A genius high school chemistry student takes a test

A genius high school chemistry student takes a test, gets his score back and is dismayed to find that he missed exactly one question and thus would not be accepted to his university of choice. He is especially bummed because the question he missed was “How many valence electrons does a Hydrogen atom have?” In his haste to complete the test, he had answered 2.

Depressed and despairing, he takes a walk alone along a beach and is lost in thought when he trips on a metal object in the sand. Picking it up, he finds it to be a brass oil lamp, and as his fingers brush the surface a genie suddenly appears. The genie thunders, “I can grant you any one wish, but you must answer now. What do you desire?” The student immediately replies, “I wish I had gotten that question right,” and the universe explodes.

This Exam Is FINAL

Two guys were taking Chemistry at the University of Mississippi. They did pretty well on all of the quizzes and the midterms and labs, such that going into the final they had a solid "A". These two friends were so confident going into the final that the weekend before finals week (even though the Chemistry final was on Monday), they decided to go up to the University of Tennessee and party with some friends.

They had a great time, however, with hangovers and everything, they overslept all day Sunday and didn't make it back to Mississippi until early Monday morning. Rather than taking the final then, they found their professor after the final to explain to him why they missed the final.

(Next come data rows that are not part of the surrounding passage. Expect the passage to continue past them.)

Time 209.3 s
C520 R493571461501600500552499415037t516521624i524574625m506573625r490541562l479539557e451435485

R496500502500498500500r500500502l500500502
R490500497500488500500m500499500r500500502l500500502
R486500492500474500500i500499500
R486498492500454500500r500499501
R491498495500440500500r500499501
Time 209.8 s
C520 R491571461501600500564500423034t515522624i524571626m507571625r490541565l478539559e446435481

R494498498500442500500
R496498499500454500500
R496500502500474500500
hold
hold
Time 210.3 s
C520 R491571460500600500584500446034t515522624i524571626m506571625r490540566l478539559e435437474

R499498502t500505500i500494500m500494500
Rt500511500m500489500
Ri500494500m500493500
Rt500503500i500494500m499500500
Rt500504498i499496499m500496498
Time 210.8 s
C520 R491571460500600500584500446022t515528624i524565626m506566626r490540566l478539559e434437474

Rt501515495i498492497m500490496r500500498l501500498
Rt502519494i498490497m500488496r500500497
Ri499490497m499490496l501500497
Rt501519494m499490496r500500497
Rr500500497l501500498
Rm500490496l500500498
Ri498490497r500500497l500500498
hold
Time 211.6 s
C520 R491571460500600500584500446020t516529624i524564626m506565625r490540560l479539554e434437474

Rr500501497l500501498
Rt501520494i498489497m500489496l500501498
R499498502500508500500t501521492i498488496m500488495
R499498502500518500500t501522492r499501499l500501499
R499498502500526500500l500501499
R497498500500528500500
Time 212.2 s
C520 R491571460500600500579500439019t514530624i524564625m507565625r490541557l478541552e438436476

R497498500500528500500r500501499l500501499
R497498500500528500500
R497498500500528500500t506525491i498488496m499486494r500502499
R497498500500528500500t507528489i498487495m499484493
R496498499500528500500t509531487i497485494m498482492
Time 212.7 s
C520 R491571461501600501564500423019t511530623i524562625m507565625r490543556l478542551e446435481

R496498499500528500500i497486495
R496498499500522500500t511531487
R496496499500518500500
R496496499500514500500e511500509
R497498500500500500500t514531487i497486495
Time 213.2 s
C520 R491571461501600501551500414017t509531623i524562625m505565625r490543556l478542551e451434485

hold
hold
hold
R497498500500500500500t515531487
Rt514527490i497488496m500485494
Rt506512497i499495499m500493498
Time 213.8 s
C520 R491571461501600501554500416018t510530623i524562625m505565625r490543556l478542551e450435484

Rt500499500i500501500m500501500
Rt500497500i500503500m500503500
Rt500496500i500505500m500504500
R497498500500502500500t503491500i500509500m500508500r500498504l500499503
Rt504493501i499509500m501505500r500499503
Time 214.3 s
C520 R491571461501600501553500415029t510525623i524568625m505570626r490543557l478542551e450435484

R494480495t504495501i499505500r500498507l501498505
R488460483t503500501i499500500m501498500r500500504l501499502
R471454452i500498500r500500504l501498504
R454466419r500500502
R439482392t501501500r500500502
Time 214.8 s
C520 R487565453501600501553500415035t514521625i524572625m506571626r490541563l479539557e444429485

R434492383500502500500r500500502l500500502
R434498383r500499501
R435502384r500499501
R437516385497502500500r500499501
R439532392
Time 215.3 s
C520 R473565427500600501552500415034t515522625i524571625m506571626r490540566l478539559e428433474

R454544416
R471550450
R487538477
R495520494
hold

They told him that they went up to the University of Tennessee for the weekend, and had planned to come back in time to study, but that they had a flat tire on the way back, and didn't have a spare, and couldn't get help for a long time, so they were late in getting back to campus. The professor thought this over and told them they could make up the final on the following day. The two guys were elated and relieved. They studied that night and went in the next day for the final.

The professor placed them in separate rooms, and handed each of them a test booklet and told them to begin. They looked at the first problem, which was worth 5 points. It was something simple about Molarity & Solutions.

"Cool ," they thought. "This is going to be easy." They did that problem and then turned the page.

They were not prepared, however, for what they saw on this page. It said: (95 Points). Which tire?

An oldie but a goodie...

There were four University sophomores taking chemistry and all of them had an A so far. These four friends were so confident that the weekend before finals, they decided to visit some friends and have a big party. They had a great time but, after all the hearty partying, they slept all day Sunday and didn't make it back to school until early Monday morning.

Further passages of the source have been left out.